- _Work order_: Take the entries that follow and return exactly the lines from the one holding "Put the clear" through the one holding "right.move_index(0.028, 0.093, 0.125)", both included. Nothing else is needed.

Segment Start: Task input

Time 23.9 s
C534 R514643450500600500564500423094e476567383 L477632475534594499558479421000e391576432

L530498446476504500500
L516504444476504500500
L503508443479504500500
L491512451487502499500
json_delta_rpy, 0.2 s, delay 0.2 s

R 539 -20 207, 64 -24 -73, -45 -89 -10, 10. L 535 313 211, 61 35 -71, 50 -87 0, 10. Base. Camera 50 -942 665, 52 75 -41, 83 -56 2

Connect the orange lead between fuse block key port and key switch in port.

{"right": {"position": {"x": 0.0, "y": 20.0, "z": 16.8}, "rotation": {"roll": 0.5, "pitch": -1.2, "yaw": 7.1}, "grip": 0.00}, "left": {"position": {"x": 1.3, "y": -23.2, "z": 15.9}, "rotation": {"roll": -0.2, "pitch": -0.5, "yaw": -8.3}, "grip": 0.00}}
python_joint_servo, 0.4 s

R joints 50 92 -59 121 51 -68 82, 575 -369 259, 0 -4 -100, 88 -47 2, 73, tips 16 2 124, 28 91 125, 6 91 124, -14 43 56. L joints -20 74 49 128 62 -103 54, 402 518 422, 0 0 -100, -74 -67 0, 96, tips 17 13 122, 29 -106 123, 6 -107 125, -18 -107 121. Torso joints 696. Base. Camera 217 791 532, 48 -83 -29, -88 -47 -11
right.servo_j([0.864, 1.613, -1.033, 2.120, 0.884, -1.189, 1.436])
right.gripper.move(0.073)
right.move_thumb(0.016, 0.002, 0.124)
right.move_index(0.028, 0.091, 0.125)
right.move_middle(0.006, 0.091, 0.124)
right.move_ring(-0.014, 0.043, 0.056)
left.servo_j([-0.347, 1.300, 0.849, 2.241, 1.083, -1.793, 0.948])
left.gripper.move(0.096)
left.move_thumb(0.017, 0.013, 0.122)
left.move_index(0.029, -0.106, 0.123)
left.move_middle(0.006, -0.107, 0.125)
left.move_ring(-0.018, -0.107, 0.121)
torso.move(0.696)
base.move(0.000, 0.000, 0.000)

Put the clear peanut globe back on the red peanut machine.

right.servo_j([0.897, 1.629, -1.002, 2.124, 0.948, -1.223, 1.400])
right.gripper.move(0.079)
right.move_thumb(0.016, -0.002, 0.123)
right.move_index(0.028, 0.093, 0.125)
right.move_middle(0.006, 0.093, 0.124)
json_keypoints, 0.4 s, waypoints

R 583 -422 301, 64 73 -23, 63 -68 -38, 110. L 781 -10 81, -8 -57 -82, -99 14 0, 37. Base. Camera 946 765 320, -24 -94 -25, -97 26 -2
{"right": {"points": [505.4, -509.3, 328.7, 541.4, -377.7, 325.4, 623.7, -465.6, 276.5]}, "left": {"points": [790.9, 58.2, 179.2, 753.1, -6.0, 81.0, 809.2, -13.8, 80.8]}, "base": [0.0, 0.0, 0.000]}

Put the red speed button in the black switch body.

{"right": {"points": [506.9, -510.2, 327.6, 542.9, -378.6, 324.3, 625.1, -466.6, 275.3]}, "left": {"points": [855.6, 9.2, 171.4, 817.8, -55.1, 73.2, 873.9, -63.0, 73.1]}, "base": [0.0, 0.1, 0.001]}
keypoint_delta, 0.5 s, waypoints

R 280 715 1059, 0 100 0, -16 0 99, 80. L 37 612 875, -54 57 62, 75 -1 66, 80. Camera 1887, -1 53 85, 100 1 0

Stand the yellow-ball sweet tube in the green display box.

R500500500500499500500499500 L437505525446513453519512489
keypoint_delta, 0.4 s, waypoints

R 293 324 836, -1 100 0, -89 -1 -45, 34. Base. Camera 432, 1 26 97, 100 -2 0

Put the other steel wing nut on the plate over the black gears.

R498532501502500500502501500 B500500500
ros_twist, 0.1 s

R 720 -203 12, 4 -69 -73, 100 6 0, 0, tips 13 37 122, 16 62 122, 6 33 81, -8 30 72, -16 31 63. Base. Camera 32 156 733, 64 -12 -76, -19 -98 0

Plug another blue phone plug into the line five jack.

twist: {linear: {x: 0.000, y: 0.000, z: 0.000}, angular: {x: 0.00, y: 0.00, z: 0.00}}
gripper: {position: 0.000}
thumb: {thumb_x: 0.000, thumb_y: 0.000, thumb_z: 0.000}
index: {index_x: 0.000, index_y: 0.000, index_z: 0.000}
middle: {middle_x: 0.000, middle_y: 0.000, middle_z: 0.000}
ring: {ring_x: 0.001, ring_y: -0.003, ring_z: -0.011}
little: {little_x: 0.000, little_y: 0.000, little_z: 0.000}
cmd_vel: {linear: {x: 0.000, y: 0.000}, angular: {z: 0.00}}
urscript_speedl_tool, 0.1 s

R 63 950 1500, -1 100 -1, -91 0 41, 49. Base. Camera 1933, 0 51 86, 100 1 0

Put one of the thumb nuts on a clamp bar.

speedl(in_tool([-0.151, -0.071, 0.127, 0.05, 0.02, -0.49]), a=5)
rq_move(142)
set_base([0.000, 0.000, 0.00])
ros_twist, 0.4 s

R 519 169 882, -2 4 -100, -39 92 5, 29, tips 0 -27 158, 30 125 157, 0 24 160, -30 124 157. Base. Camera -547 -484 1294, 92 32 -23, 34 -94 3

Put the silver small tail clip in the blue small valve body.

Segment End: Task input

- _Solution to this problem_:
Put the clear peanut globe back on the red peanut machine.

right.servo_j([0.897, 1.629, -1.002, 2.124, 0.948, -1.223, 1.400])
right.gripper.move(0.079)
right.move_thumb(0.016, -0.002, 0.123)
right.move_index(0.028, 0.093, 0.125)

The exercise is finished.